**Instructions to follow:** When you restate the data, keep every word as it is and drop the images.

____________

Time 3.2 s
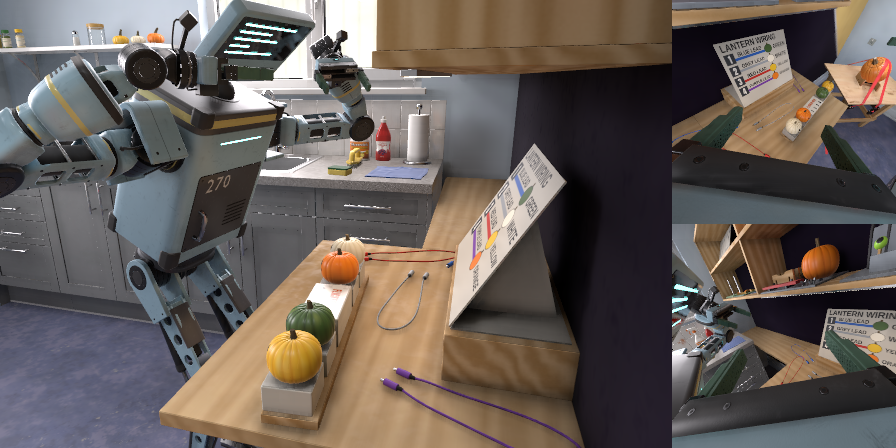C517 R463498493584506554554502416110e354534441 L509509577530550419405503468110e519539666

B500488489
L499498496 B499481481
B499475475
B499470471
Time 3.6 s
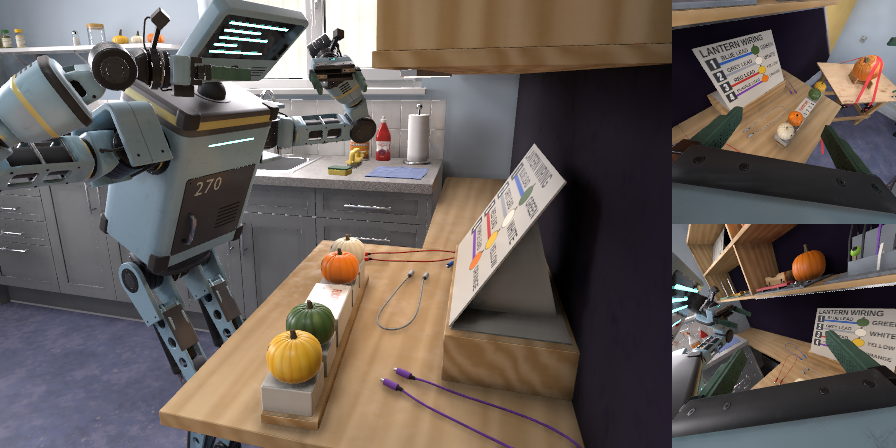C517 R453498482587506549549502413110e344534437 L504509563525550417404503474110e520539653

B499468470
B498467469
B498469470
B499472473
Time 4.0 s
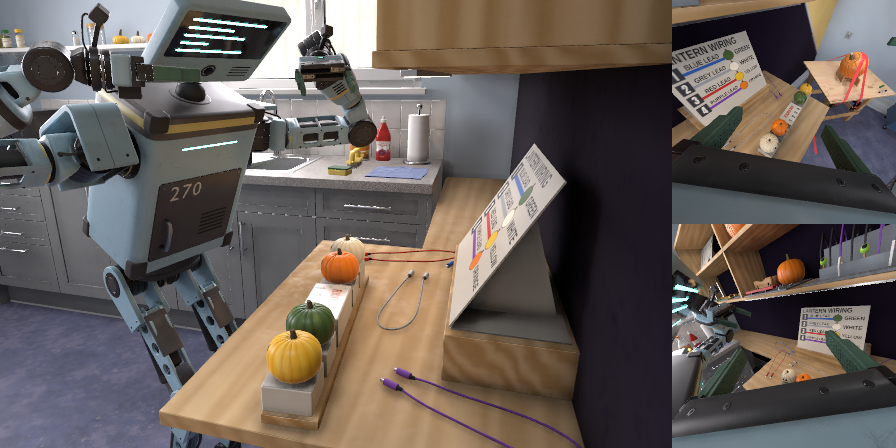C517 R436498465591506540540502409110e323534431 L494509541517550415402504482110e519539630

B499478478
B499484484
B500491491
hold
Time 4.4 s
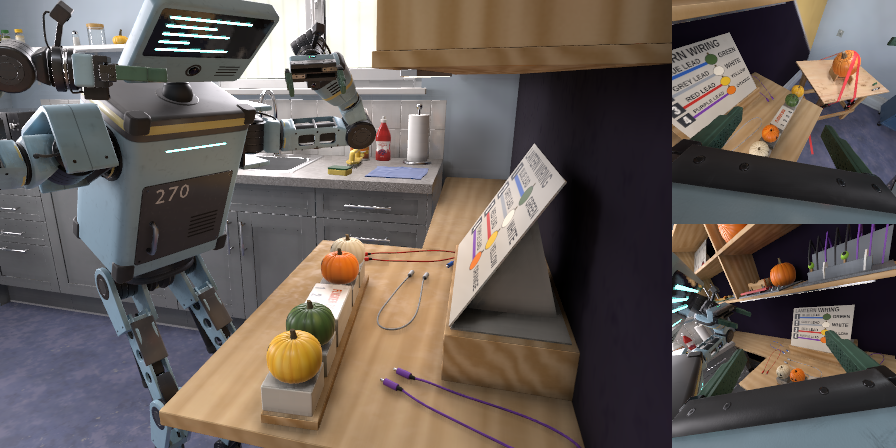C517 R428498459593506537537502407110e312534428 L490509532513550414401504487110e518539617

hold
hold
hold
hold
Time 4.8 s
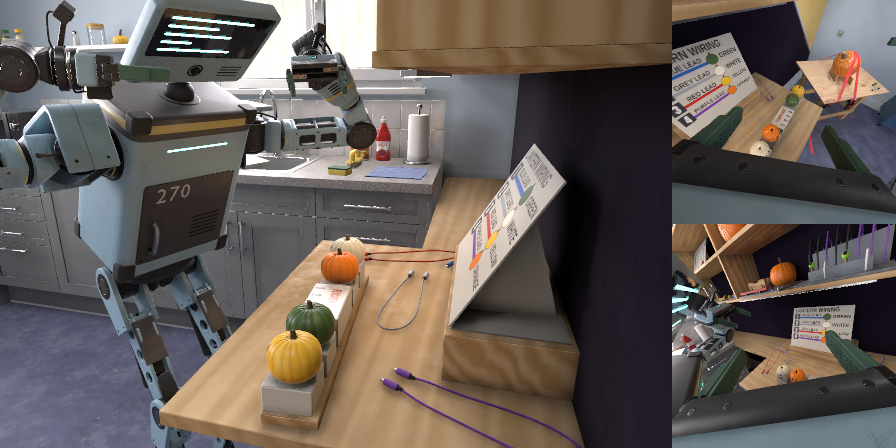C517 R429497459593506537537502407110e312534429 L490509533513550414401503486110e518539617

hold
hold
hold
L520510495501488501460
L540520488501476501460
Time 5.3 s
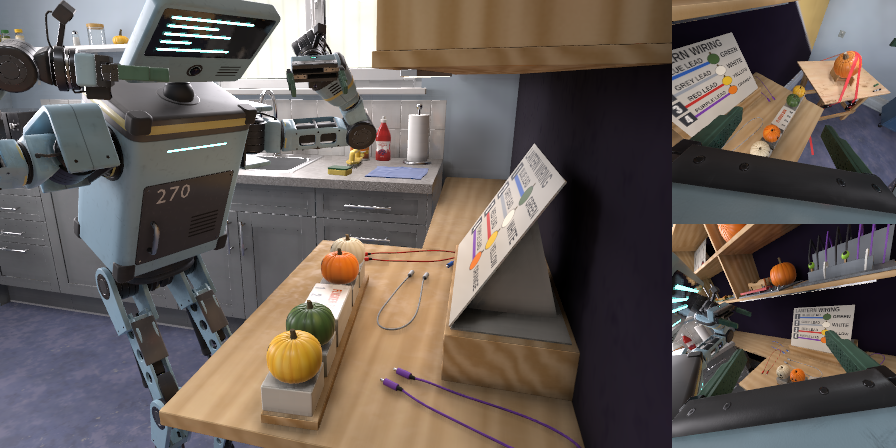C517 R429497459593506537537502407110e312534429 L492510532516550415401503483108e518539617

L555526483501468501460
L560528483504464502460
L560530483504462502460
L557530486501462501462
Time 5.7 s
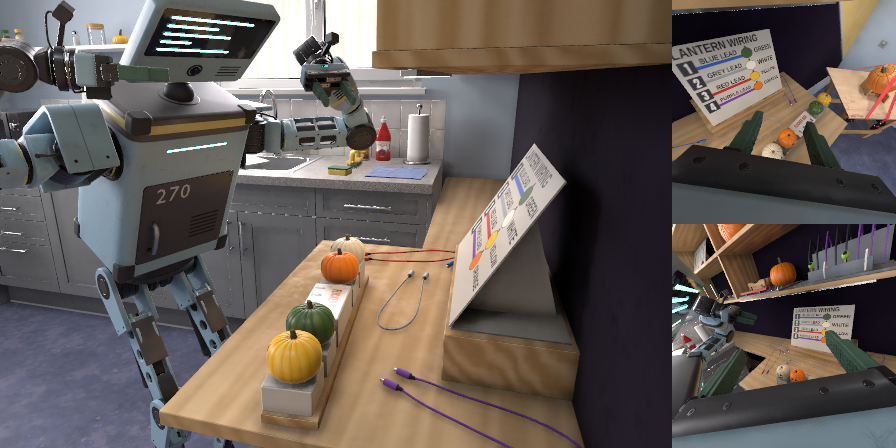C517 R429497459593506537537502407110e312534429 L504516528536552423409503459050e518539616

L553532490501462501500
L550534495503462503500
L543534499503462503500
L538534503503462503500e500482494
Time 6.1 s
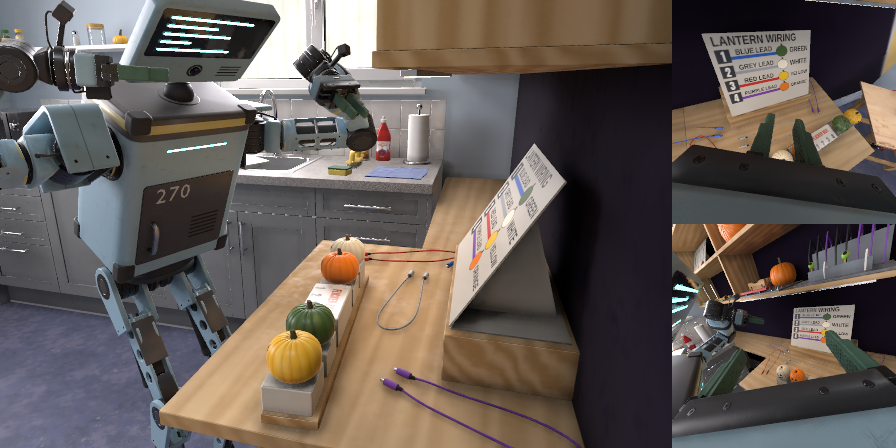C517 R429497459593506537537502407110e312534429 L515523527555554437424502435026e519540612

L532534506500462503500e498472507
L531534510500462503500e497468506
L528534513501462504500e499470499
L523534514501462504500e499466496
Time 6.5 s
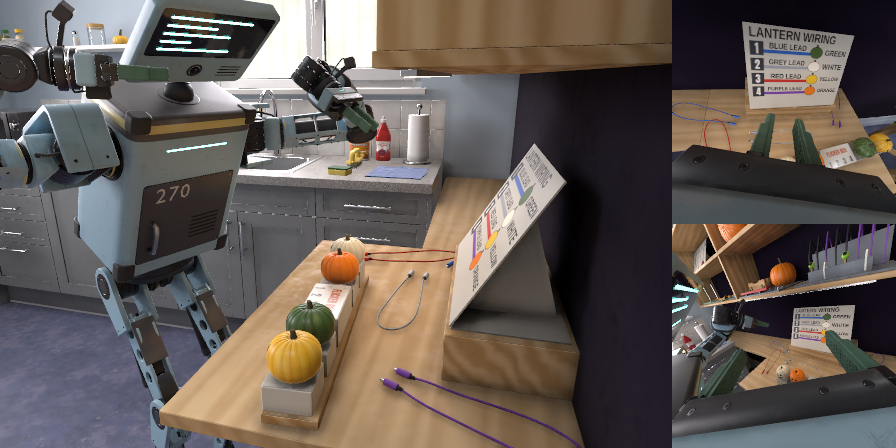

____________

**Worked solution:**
Time 3.2 s
C517 R463498493584506554554502416110e354534441 L509509577530550419405503468110e519539666

B500488489
L499498496 B499481481
B499475475
B499470471
Time 3.6 s
C517 R453498482587506549549502413110e344534437 L504509563525550417404503474110e520539653

B499468470
B498467469
B498469470
B499472473
Time 4.0 s
C517 R436498465591506540540502409110e323534431 L494509541517550415402504482110e519539630

B499478478
B499484484
B500491491
hold
Time 4.4 s
C517 R428498459593506537537502407110e312534428 L490509532513550414401504487110e518539617

hold
hold
hold
hold
Time 4.8 s
C517 R429497459593506537537502407110e312534429 L490509533513550414401503486110e518539617

hold
hold
hold
L520510495501488501460
L540520488501476501460
Time 5.3 s
C517 R429497459593506537537502407110e312534429 L492510532516550415401503483108e518539617

L555526483501468501460
L560528483504464502460
L560530483504462502460
L557530486501462501462
Time 5.7 s
C517 R429497459593506537537502407110e312534429 L504516528536552423409503459050e518539616

L553532490501462501500
L550534495503462503500
L543534499503462503500
L538534503503462503500e500482494
Time 6.1 s
C517 R429497459593506537537502407110e312534429 L515523527555554437424502435026e519540612

L532534506500462503500e498472507
L531534510500462503500e497468506
L528534513501462504500e499470499
L523534514501462504500e499466496
Time 6.5 s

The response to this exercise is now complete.